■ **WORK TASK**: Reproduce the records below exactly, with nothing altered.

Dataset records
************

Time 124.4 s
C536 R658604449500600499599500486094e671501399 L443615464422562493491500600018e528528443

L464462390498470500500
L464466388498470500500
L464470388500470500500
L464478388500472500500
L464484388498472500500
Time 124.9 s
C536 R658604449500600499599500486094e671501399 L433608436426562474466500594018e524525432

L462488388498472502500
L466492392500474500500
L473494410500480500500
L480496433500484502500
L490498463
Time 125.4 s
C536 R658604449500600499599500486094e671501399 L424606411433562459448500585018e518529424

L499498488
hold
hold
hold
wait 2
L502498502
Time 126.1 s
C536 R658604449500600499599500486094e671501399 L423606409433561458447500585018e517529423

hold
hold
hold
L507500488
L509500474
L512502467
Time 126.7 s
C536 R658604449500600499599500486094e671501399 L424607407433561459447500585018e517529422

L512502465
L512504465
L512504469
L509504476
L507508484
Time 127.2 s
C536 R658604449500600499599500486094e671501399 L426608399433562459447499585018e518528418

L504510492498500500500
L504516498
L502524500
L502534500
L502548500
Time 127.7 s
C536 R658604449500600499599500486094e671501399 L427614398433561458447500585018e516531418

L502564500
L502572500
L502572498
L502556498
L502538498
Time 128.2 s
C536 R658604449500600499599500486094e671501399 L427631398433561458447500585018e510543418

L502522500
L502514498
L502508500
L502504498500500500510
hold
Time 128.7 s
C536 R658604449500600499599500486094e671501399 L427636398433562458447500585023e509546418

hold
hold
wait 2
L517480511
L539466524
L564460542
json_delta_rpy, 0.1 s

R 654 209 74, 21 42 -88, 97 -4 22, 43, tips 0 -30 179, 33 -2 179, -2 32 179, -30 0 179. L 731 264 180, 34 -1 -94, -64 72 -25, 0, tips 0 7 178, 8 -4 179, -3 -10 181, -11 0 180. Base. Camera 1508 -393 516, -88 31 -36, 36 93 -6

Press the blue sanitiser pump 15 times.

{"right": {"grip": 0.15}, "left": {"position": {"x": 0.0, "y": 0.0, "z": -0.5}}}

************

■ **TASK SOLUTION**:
Time 124.4 s
C536 R658604449500600499599500486094e671501399 L443615464422562493491500600018e528528443

L464462390498470500500
L464466388498470500500
L464470388500470500500
L464478388500472500500
L464484388498472500500
Time 124.9 s
C536 R658604449500600499599500486094e671501399 L433608436426562474466500594018e524525432

L462488388498472502500
L466492392500474500500
L473494410500480500500
L480496433500484502500
L490498463
Time 125.4 s
C536 R658604449500600499599500486094e671501399 L424606411433562459448500585018e518529424

L499498488
hold
hold
hold
wait 2
L502498502
Time 126.1 s
C536 R658604449500600499599500486094e671501399 L423606409433561458447500585018e517529423

hold
hold
hold
L507500488
L509500474
L512502467
Time 126.7 s
C536 R658604449500600499599500486094e671501399 L424607407433561459447500585018e517529422

L512502465
L512504465
L512504469
L509504476
L507508484
Time 127.2 s
C536 R658604449500600499599500486094e671501399 L426608399433562459447499585018e518528418

L504510492498500500500
L504516498
L502524500
L502534500
L502548500
Time 127.7 s
C536 R658604449500600499599500486094e671501399 L427614398433561458447500585018e516531418

L502564500
L502572500
L502572498
L502556498
L502538498
Time 128.2 s
C536 R658604449500600499599500486094e671501399 L427631398433561458447500585018e510543418

L502522500
L502514498
L502508500
L502504498500500500510
hold
Time 128.7 s
C536 R658604449500600499599500486094e671501399 L427636398433562458447500585023e509546418

hold
hold
wait 2
L517480511
L539466524
L564460542
json_delta_rpy, 0.1 s

R 654 209 74, 21 42 -88, 97 -4 22, 43, tips 0 -30 179, 33 -2 179, -2 32 179, -30 0 179. L 731 264 180, 34 -1 -94, -64 72 -25, 0, tips 0 7 178, 8 -4 179, -3 -10 181, -11 0 180. Base. Camera 1508 -393 516, -88 31 -36, 36 93 -6

Press the blue sanitiser pump 15 times.

{"right": {"grip": 0.15}, "left": {"position": {"x": 0.0, "y": 0.0, "z": -0.5}}}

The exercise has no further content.